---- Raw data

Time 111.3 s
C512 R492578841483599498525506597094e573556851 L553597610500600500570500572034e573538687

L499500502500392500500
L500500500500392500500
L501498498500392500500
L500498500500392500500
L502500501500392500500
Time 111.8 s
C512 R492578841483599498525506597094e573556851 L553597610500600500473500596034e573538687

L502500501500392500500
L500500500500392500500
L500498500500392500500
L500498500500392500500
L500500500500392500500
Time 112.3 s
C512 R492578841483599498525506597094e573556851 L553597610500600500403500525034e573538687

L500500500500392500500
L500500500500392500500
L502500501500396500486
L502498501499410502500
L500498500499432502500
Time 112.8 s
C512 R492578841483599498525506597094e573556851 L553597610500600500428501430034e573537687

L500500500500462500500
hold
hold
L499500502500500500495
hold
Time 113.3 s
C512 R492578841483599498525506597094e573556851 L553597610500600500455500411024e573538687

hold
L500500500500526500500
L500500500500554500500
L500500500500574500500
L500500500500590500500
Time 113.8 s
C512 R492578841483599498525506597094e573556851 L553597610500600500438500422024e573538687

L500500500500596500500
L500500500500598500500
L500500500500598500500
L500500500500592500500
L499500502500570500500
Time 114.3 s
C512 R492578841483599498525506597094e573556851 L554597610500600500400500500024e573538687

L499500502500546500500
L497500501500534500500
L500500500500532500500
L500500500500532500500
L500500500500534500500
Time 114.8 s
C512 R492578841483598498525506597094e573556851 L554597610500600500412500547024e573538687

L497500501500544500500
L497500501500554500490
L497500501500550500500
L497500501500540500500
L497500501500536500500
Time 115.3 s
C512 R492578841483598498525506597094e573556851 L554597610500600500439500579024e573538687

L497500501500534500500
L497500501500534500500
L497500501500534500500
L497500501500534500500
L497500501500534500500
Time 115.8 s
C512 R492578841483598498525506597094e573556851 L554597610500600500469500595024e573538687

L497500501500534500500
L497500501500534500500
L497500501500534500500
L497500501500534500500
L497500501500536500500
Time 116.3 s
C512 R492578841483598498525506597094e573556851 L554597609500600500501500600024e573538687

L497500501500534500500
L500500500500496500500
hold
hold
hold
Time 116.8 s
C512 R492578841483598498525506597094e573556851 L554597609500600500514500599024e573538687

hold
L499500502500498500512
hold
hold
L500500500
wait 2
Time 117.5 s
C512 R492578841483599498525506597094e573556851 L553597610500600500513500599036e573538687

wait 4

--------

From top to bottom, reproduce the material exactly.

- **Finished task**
Time 111.3 s
C512 R492578841483599498525506597094e573556851 L553597610500600500570500572034e573538687

L499500502500392500500
L500500500500392500500
L501498498500392500500
L500498500500392500500
L502500501500392500500
Time 111.8 s
C512 R492578841483599498525506597094e573556851 L553597610500600500473500596034e573538687

L502500501500392500500
L500500500500392500500
L500498500500392500500
L500498500500392500500
L500500500500392500500
Time 112.3 s
C512 R492578841483599498525506597094e573556851 L553597610500600500403500525034e573538687

L500500500500392500500
L500500500500392500500
L502500501500396500486
L502498501499410502500
L500498500499432502500
Time 112.8 s
C512 R492578841483599498525506597094e573556851 L553597610500600500428501430034e573537687

L500500500500462500500
hold
hold
L499500502500500500495
hold
Time 113.3 s
C512 R492578841483599498525506597094e573556851 L553597610500600500455500411024e573538687

hold
L500500500500526500500
L500500500500554500500
L500500500500574500500
L500500500500590500500
Time 113.8 s
C512 R492578841483599498525506597094e573556851 L553597610500600500438500422024e573538687

L500500500500596500500
L500500500500598500500
L500500500500598500500
L500500500500592500500
L499500502500570500500
Time 114.3 s
C512 R492578841483599498525506597094e573556851 L554597610500600500400500500024e573538687

L499500502500546500500
L497500501500534500500
L500500500500532500500
L500500500500532500500
L500500500500534500500
Time 114.8 s
C512 R492578841483598498525506597094e573556851 L554597610500600500412500547024e573538687

L497500501500544500500
L497500501500554500490
L497500501500550500500
L497500501500540500500
L497500501500536500500
Time 115.3 s
C512 R492578841483598498525506597094e573556851 L554597610500600500439500579024e573538687

L497500501500534500500
L497500501500534500500
L497500501500534500500
L497500501500534500500
L497500501500534500500
Time 115.8 s
C512 R492578841483598498525506597094e573556851 L554597610500600500469500595024e573538687

L497500501500534500500
L497500501500534500500
L497500501500534500500
L497500501500534500500
L497500501500536500500
Time 116.3 s
C512 R492578841483598498525506597094e573556851 L554597609500600500501500600024e573538687

L497500501500534500500
L500500500500496500500
hold
hold
hold
Time 116.8 s
C512 R492578841483598498525506597094e573556851 L554597609500600500514500599024e573538687

hold
L499500502500498500512
hold
hold
L500500500
wait 2
Time 117.5 s
C512 R492578841483599498525506597094e573556851 L553597610500600500513500599036e573538687

wait 4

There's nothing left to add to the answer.